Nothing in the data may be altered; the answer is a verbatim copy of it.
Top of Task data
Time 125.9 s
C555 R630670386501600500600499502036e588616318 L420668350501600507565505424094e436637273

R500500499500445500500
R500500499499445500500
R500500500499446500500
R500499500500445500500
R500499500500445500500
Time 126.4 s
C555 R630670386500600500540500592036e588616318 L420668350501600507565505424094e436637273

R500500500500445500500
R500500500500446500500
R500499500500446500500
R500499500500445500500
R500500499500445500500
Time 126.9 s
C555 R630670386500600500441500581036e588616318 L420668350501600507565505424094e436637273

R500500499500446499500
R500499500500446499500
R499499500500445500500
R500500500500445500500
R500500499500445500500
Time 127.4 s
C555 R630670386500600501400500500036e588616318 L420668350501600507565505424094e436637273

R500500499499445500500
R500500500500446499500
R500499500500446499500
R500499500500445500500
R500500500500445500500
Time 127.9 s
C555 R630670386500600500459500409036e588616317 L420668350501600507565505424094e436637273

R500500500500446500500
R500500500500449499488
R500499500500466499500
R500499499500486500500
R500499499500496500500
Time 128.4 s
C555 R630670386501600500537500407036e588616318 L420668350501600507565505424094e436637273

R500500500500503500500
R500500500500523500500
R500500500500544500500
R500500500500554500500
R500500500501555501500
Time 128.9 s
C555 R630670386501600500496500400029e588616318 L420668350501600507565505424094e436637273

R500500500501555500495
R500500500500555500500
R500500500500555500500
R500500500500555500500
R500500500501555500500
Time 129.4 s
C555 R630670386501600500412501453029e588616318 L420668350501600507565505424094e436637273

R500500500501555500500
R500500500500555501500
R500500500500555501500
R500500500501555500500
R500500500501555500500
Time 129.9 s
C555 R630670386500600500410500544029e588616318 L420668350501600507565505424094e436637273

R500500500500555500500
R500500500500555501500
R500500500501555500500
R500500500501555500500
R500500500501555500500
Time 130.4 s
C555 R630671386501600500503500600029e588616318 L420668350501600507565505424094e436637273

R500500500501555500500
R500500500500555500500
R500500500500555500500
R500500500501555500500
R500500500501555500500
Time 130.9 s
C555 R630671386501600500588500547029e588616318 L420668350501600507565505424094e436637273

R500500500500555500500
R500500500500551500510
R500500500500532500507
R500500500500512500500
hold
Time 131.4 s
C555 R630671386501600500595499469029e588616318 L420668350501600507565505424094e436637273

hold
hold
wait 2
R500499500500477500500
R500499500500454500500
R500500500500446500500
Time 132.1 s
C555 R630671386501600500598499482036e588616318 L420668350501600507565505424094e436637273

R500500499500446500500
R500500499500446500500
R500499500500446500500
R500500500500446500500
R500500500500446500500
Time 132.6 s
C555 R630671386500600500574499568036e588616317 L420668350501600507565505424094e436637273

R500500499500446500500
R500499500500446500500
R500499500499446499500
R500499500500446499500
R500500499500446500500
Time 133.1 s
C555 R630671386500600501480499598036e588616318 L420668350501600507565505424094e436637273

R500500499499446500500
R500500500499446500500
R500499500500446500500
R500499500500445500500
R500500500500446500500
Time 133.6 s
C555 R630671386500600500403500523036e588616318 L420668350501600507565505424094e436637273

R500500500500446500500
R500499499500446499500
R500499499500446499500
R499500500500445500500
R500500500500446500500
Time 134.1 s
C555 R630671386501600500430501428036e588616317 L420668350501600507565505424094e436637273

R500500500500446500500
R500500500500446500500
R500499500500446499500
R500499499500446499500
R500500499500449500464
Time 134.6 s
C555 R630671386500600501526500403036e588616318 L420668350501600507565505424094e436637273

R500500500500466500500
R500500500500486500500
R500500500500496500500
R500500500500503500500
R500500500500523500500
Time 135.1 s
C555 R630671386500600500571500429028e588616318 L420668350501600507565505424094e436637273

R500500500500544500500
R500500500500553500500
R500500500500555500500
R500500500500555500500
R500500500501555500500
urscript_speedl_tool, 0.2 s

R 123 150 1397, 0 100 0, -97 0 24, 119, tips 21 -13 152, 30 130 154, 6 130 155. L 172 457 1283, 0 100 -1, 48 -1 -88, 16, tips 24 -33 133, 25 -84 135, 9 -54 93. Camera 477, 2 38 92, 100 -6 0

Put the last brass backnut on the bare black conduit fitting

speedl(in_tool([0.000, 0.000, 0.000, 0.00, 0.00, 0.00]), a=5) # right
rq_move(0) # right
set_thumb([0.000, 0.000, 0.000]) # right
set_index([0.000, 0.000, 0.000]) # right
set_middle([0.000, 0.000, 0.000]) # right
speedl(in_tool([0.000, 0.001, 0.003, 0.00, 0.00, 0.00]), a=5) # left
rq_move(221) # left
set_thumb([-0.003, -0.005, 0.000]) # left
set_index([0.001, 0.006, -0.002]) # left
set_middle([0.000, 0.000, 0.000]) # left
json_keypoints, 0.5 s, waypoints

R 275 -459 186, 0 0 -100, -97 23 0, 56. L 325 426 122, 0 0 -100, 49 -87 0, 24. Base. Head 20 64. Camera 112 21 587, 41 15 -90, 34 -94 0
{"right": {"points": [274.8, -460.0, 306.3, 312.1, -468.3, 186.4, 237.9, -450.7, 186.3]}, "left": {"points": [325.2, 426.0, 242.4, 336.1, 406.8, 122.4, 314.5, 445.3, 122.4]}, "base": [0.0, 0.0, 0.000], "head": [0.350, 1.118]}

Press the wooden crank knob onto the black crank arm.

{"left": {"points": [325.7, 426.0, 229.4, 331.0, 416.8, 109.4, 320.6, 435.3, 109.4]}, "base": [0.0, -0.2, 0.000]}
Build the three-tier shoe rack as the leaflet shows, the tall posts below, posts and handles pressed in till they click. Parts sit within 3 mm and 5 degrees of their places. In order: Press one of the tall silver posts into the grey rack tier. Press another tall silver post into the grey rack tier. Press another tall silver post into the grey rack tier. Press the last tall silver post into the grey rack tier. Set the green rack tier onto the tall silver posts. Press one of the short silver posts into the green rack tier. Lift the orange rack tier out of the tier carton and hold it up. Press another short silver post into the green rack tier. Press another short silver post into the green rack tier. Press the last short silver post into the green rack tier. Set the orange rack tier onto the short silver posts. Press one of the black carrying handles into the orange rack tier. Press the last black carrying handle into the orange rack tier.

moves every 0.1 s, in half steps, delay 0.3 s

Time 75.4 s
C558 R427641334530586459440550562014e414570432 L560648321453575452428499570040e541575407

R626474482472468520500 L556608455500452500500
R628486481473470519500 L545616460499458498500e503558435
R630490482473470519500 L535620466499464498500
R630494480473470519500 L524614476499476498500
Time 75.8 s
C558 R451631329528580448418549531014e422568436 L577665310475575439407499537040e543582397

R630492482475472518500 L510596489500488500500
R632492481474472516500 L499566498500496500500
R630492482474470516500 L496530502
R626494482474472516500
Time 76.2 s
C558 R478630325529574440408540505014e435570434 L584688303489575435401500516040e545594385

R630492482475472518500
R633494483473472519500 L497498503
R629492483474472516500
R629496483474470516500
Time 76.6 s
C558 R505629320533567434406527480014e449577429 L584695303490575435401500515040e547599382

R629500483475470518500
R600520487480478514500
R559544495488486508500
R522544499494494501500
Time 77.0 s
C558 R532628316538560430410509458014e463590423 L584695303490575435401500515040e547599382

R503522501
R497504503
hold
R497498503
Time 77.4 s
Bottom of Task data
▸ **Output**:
Time 125.9 s
C555 R630670386501600500600499502036e588616318 L420668350501600507565505424094e436637273

R500500499500445500500
R500500499499445500500
R500500500499446500500
R500499500500445500500
R500499500500445500500
Time 126.4 s
C555 R630670386500600500540500592036e588616318 L420668350501600507565505424094e436637273

R500500500500445500500
R500500500500446500500
R500499500500446500500
R500499500500445500500
R500500499500445500500
Time 126.9 s
C555 R630670386500600500441500581036e588616318 L420668350501600507565505424094e436637273

R500500499500446499500
R500499500500446499500
R499499500500445500500
R500500500500445500500
R500500499500445500500
Time 127.4 s
C555 R630670386500600501400500500036e588616318 L420668350501600507565505424094e436637273

R500500499499445500500
R500500500500446499500
R500499500500446499500
R500499500500445500500
R500500500500445500500
Time 127.9 s
C555 R630670386500600500459500409036e588616317 L420668350501600507565505424094e436637273

R500500500500446500500
R500500500500449499488
R500499500500466499500
R500499499500486500500
R500499499500496500500
Time 128.4 s
C555 R630670386501600500537500407036e588616318 L420668350501600507565505424094e436637273

R500500500500503500500
R500500500500523500500
R500500500500544500500
R500500500500554500500
R500500500501555501500
Time 128.9 s
C555 R630670386501600500496500400029e588616318 L420668350501600507565505424094e436637273

R500500500501555500495
R500500500500555500500
R500500500500555500500
R500500500500555500500
R500500500501555500500
Time 129.4 s
C555 R630670386501600500412501453029e588616318 L420668350501600507565505424094e436637273

R500500500501555500500
R500500500500555501500
R500500500500555501500
R500500500501555500500
R500500500501555500500
Time 129.9 s
C555 R630670386500600500410500544029e588616318 L420668350501600507565505424094e436637273

R500500500500555500500
R500500500500555501500
R500500500501555500500
R500500500501555500500
R500500500501555500500
Time 130.4 s
C555 R630671386501600500503500600029e588616318 L420668350501600507565505424094e436637273

R500500500501555500500
R500500500500555500500
R500500500500555500500
R500500500501555500500
R500500500501555500500
Time 130.9 s
C555 R630671386501600500588500547029e588616318 L420668350501600507565505424094e436637273

R500500500500555500500
R500500500500551500510
R500500500500532500507
R500500500500512500500
hold
Time 131.4 s
C555 R630671386501600500595499469029e588616318 L420668350501600507565505424094e436637273

hold
hold
wait 2
R500499500500477500500
R500499500500454500500
R500500500500446500500
Time 132.1 s
C555 R630671386501600500598499482036e588616318 L420668350501600507565505424094e436637273

R500500499500446500500
R500500499500446500500
R500499500500446500500
R500500500500446500500
R500500500500446500500
Time 132.6 s
C555 R630671386500600500574499568036e588616317 L420668350501600507565505424094e436637273

R500500499500446500500
R500499500500446500500
R500499500499446499500
R500499500500446499500
R500500499500446500500
Time 133.1 s
C555 R630671386500600501480499598036e588616318 L420668350501600507565505424094e436637273

R500500499499446500500
R500500500499446500500
R500499500500446500500
R500499500500445500500
R500500500500446500500
Time 133.6 s
C555 R630671386500600500403500523036e588616318 L420668350501600507565505424094e436637273

R500500500500446500500
R500499499500446499500
R500499499500446499500
R499500500500445500500
R500500500500446500500
Time 134.1 s
C555 R630671386501600500430501428036e588616317 L420668350501600507565505424094e436637273

R500500500500446500500
R500500500500446500500
R500499500500446499500
R500499499500446499500
R500500499500449500464
Time 134.6 s
C555 R630671386500600501526500403036e588616318 L420668350501600507565505424094e436637273

R500500500500466500500
R500500500500486500500
R500500500500496500500
R500500500500503500500
R500500500500523500500
Time 135.1 s
C555 R630671386500600500571500429028e588616318 L420668350501600507565505424094e436637273

R500500500500544500500
R500500500500553500500
R500500500500555500500
R500500500500555500500
R500500500501555500500
urscript_speedl_tool, 0.2 s

R 123 150 1397, 0 100 0, -97 0 24, 119, tips 21 -13 152, 30 130 154, 6 130 155. L 172 457 1283, 0 100 -1, 48 -1 -88, 16, tips 24 -33 133, 25 -84 135, 9 -54 93. Camera 477, 2 38 92, 100 -6 0

Put the last brass backnut on the bare black conduit fitting

speedl(in_tool([0.000, 0.000, 0.000, 0.00, 0.00, 0.00]), a=5) # right
rq_move(0) # right
set_thumb([0.000, 0.000, 0.000]) # right
set_index([0.000, 0.000, 0.000]) # right
set_middle([0.000, 0.000, 0.000]) # right
speedl(in_tool([0.000, 0.001, 0.003, 0.00, 0.00, 0.00]), a=5) # left
rq_move(221) # left
set_thumb([-0.003, -0.005, 0.000]) # left
set_index([0.001, 0.006, -0.002]) # left
set_middle([0.000, 0.000, 0.000]) # left
json_keypoints, 0.5 s, waypoints

R 275 -459 186, 0 0 -100, -97 23 0, 56. L 325 426 122, 0 0 -100, 49 -87 0, 24. Base. Head 20 64. Camera 112 21 587, 41 15 -90, 34 -94 0
{"right": {"points": [274.8, -460.0, 306.3, 312.1, -468.3, 186.4, 237.9, -450.7, 186.3]}, "left": {"points": [325.2, 426.0, 242.4, 336.1, 406.8, 122.4, 314.5, 445.3, 122.4]}, "base": [0.0, 0.0, 0.000], "head": [0.350, 1.118]}

Press the wooden crank knob onto the black crank arm.

{"left": {"points": [325.7, 426.0, 229.4, 331.0, 416.8, 109.4, 320.6, 435.3, 109.4]}, "base": [0.0, -0.2, 0.000]}
Build the three-tier shoe rack as the leaflet shows, the tall posts below, posts and handles pressed in till they click. Parts sit within 3 mm and 5 degrees of their places. In order: Press one of the tall silver posts into the grey rack tier. Press another tall silver post into the grey rack tier. Press another tall silver post into the grey rack tier. Press the last tall silver post into the grey rack tier. Set the green rack tier onto the tall silver posts. Press one of the short silver posts into the green rack tier. Lift the orange rack tier out of the tier carton and hold it up. Press another short silver post into the green rack tier. Press another short silver post into the green rack tier. Press the last short silver post into the green rack tier. Set the orange rack tier onto the short silver posts. Press one of the black carrying handles into the orange rack tier. Press the last black carrying handle into the orange rack tier.

moves every 0.1 s, in half steps, delay 0.3 s

Time 75.4 s
C558 R427641334530586459440550562014e414570432 L560648321453575452428499570040e541575407

R626474482472468520500 L556608455500452500500
R628486481473470519500 L545616460499458498500e503558435
R630490482473470519500 L535620466499464498500
R630494480473470519500 L524614476499476498500
Time 75.8 s
C558 R451631329528580448418549531014e422568436 L577665310475575439407499537040e543582397

R630492482475472518500 L510596489500488500500
R632492481474472516500 L499566498500496500500
R630492482474470516500 L496530502
R626494482474472516500
Time 76.2 s
C558 R478630325529574440408540505014e435570434 L584688303489575435401500516040e545594385

R630492482475472518500
R633494483473472519500 L497498503
R629492483474472516500
R629496483474470516500
Time 76.6 s
C558 R505629320533567434406527480014e449577429 L584695303490575435401500515040e547599382

R629500483475470518500
R600520487480478514500
R559544495488486508500
R522544499494494501500
Time 77.0 s
C558 R532628316538560430410509458014e463590423 L584695303490575435401500515040e547599382

R503522501
R497504503
hold
R497498503
Time 77.4 s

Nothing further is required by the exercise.